There is a great deal of repetition and overlap, but there are also unique features of most every retelling. Each one has its own homiletic point: details of Moses’ life are used to warn unbelievers or exhort believers to greater piety. Ibn Abbas and Jabir bin Zaid say that suras 26, 27, and 28 were revealed in that order. Maududi says that “the different parts of the Prophet Moses story as mentioned in these surahs together make up a complete story.” Still, if someone were to try to reconstruct the chronology of Moses’ life by means of the Qur’an alone, it would be very difficult.
Meanwhile, the recurring preoccupation with Moses reinforces his status as a prophet of Islam, as well as the perversity of the Jews in not recognizing the congruence of Muhammad’s message with that of Moses, and then becoming Muslims. Maududi emphasizes that, here again, the point of these retellings of Moses’ story is not to make a point about Moses, but about Muhammad: “The main theme” of this sura, he says, “is to remove the doubts and objections that were being raised against the Prophethood of the Holy Prophet Muhammad (upon whom be Allah’s peace and blessings) and to invalidate the excuses which were being offered for not believing in him. For this purpose, first the story of the Prophet Moses has been related”¦by analogy with the period of revelation.”

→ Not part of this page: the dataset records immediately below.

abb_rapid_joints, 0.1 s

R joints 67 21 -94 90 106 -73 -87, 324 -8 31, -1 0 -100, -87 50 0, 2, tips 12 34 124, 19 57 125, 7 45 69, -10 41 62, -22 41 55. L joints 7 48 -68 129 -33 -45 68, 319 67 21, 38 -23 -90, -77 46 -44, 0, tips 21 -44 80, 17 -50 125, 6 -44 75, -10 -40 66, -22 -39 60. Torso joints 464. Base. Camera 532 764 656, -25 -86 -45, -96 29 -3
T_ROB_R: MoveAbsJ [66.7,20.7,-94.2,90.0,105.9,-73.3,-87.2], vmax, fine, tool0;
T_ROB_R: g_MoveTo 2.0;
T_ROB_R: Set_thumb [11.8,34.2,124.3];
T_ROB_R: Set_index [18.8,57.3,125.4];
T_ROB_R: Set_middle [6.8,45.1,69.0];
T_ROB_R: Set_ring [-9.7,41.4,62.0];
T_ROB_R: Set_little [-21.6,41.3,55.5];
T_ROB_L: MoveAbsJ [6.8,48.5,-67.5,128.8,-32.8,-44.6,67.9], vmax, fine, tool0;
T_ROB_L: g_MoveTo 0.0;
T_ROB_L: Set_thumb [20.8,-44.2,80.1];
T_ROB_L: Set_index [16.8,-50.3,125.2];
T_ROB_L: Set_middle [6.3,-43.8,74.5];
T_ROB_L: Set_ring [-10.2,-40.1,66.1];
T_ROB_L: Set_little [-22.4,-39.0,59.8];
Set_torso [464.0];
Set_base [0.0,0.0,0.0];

Allah begins (vv. 2-43) by telling Moses’ story, echoing many elements of the Biblical account, although Haman is imported from another time and place (his story is in the Book of Esther) to be Pharaoh’s assistant (v. 8). Allah tells Moses’ mother to cast him into the river “when thou hast fears about him” (v. 7). She does, the “people of Pharaoh” rescue him (v. 8), and his mother, her identity not known to the Egyptians, becomes his nursemaid (v. 13). Moses declares he will never assist those who sin (v. 17) — a declaration that modern Salafis (rigorous, “pure” Muslims) link to Muhammad’s saying recorded in the Mishkat al-Masabih, that someone who knowingly assists a tyrant is no longer a Muslim. This is their justification for opposing authoritarian rulers in Muslim countries who do not implement the fullness of Sharia (such as Mubarak and Musharraf).
Moses kills an Egyptian and Allah forgives him (vv. 15-16), but his deed becomes known (v. 19) and Moses flees to Midian (v. 22). There he agrees to work for the unnamed Jethro in exchange for his daughter’s hand in marriage (v. 27). He sees the burning bush (v. 29), encounters Allah (v. 30), and is given the miracles of the rod (v. 31) and his white hand (v. 32) to show Pharaoh. Pharaoh dismisses his preaching as “sorcery” (v. 36), just as the unbelievers will say about Muhammad (11:7, 15:15). And after Allah flings Pharaoh and his hosts into the sea (v. 40), we get to the point of the story.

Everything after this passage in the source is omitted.